The scoping review identified three main methods of delivering nutrition services to men with PC; home-based services, individual counselling, and group education classes. This substantiated what healthcare professionals in our survey considered the best modes of delivery, suggesting supportive care programs should consider offering flexible formats for nutrition services when possible. Although this paper is focussed on nutrition, diet is just one part of a healthy lifestyle. The generally positive findings reported by studies in the review such as feasibility, adherence and user satisfaction were not specific to the dietary component. Thus, we suggest that supportive care programs offer comprehensive healthy lifestyle services including nutrition. It is also important to highlight the difficulty in identifying ‘best practice’ and comparative success of approaches from the literature to inform nutrition services as studies were heterogeneous in design, target population and in primary outcome. Unsurprisingly, existing nutrition services identified in this study generally did not reflect interventions reported in literature, nor the perspectives of health care professionals with respect to content and timing of services. This confirms the well documented gap between research and practice [71].

There are several limitations to our study. Patient perspectives on nutritional services were assessed from data already collected through the PCSC programs education session evaluation form that was not designed to assess perspectives on broader nutrition services. The form also did not collect demographic information as the purpose is quality improvement and not research. Therefore, participants who attended the nutrition education session may not be representative of the general PC population. Patient engagement through focus groups and surveys would provide a deeper understanding of nutritional needs. The survey of health professionals used purposive expert sampling to capture insight on nutrition services from those working directly in PC-based healthcare or research in BC. Questions were developed by the researchers and not validated.

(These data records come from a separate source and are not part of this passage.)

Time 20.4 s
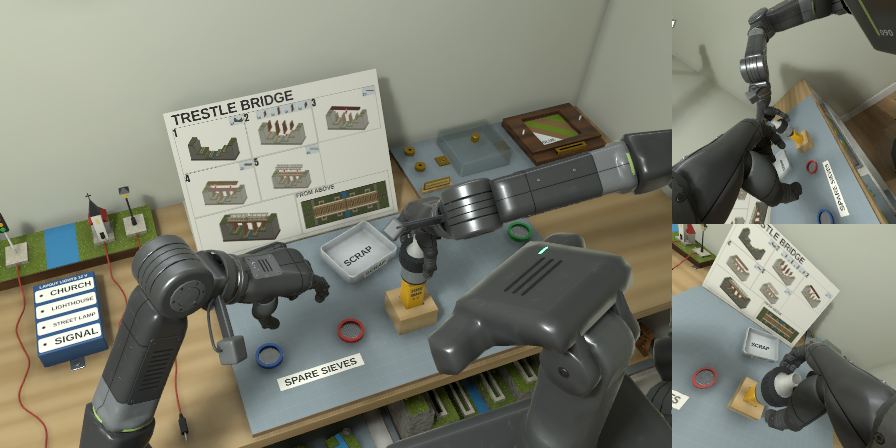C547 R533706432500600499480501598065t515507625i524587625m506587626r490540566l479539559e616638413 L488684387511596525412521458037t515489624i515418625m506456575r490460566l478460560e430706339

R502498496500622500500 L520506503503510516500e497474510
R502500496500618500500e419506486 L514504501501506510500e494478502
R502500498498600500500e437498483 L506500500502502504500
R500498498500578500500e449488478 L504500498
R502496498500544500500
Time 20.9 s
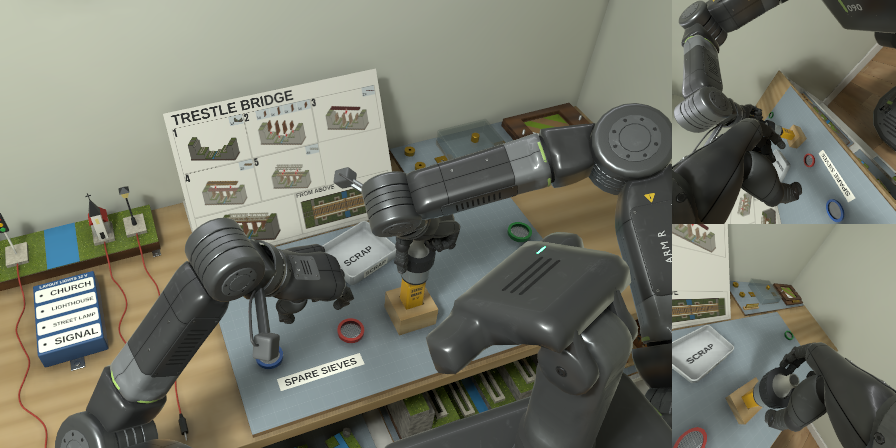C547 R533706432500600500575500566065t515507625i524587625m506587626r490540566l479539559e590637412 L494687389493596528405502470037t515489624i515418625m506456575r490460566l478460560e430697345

This approach was used as our aim was exploratory in nature and required a focus on individuals with expertise providing care for men with PC. However, it also introduces researcher bias and a non-representative sample as it was confined to BC. One of the strengths of our study was the use of a multi-faceted approach that considered patient and health care perspectives, existing services and the evidence base on nutrition and PC. Incorporation of each of these areas is key for sustainable, effective nutrition services, and supportive care services more broadly.

Conclusion

As evident from the environmental scan, there are limited nutritional services targeted to the PC population despite the high prevalence of PC in Canada, and the effectiveness of nutritional services. It is perhaps unsurprising then that men with PC and PC-healthcare professionals identified a need for more nutrition services. Nutrition services should consider flexibility in delivery format, support at multiple times throughout survivorship, as well as embedding nutrition as part of overall supportive care. The provision of such support will be a challenge within a public healthcare system where nutrition services are generally prioritized for those who are malnourished, which is uncommon among men with PC. New models of care with supplemental funding may help to close the gap between the needs of men with PC and current standard of care.